Handmaid's Tale Author Claims Being 'Prescient' in Light of SCOTUS Pick

Max Dugan | September 30, 2020

The author of The Handmaid's Tale, Margaret E. Atwood has decided to weigh into the outrage surrounding the nomination of Amy Coney Barrett, by reinforcing claims among the Left that her work has been "prescient" in predicting the rise of a "Christian theocracy."

Really?

The basis for this claim rests on the fact that Barrett is a member of the ecumenical Christian organization, "People of Praise" which allegedly has a "highly authoritarian structure" and that they call "female members' advisers "handmaids'"and [give] men authority over their families."

According to The Guardian, the accusation of the People of Praise having an authoritarian structure rests on the fact that married women who are part of organization "count their husbands as their 'heads' and all members are expected to donate 5% of their income to the organization."

How perceiving the husband as the head of the household contributes to a "highly authoritarian structure" when marriage is a voluntary contract is unclear. As for the People of Praise excpecting its members to donate 5% of their income, it is unclear how this is authoritarian as well. Expecting donations is not only common among religious organizations of nearly all religions, but it is even common among similar secular organizations.

While the organization did used to call their female advisors "handmaids," they now call them "female leaders." Perpetuators of the parallels between the People of Praise and the fictious Gilead, will argue that the use of the term handmaid corresponds with the handmaids of Atwood's novel who are used as sex slaves by a technocratic elite which ritually rapes them and uses them as surrogates for their already polygamous relationships.

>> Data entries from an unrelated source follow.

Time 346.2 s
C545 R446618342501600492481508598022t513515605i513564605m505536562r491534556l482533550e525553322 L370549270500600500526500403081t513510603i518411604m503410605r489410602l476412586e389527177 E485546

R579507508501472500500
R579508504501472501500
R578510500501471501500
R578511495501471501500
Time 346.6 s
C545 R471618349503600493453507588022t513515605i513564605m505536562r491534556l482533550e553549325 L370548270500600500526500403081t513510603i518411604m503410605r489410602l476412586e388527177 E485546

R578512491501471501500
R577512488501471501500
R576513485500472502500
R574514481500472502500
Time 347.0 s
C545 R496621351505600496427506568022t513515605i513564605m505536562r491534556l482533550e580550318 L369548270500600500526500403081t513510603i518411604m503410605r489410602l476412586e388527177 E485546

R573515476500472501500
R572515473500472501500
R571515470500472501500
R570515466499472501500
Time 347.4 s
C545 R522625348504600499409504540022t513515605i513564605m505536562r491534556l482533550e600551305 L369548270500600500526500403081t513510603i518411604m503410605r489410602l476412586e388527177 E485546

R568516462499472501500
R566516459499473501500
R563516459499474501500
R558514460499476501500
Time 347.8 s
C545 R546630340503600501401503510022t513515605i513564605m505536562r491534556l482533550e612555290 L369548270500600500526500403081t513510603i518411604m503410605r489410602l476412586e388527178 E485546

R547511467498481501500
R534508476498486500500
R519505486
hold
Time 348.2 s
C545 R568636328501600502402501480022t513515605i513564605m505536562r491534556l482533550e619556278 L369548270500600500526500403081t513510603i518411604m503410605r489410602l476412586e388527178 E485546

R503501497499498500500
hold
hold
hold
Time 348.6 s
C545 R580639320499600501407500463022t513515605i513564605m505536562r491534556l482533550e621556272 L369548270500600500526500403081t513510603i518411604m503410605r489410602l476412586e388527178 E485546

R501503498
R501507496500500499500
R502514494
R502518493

Sound like a bit of a stretch? 

As Declan Leary points out in the American Conservative, not only is the nomination of Amy Coney Barrett not an omen of the coming dystopia, but the dystopia of The Handmaid's Tale is arguably in total opposition to traditional forms of religion. The reason being is that the Republic of Gilead, not only allows, but has institutionalized immoral sexual practices that any traditional religion would vehemently condemn such as rape, adultery, prostitution, and polygamy. In addition, Leary points out that while the premise of the book of using women as surrogates used solely to produce children outside of marriage "would be abhorrent to the vast majority of religious conservatives," the practice of surrogacy has been growing in popularity among secular progressives as a means for the infertile, homosexuals, and even those who simply don't want to go through the trouble of pregnancy to pay top dollar for their "Handmaids," in order to have children.

The Gilead of The Handmaid's Tale will not happen through nominating religious Supreme Court justices as Margaret Atwood and others would like to believe, it is through the disintegration of the family and traditional religion, which are the only bulwarks against the sexual immorality of Gilead.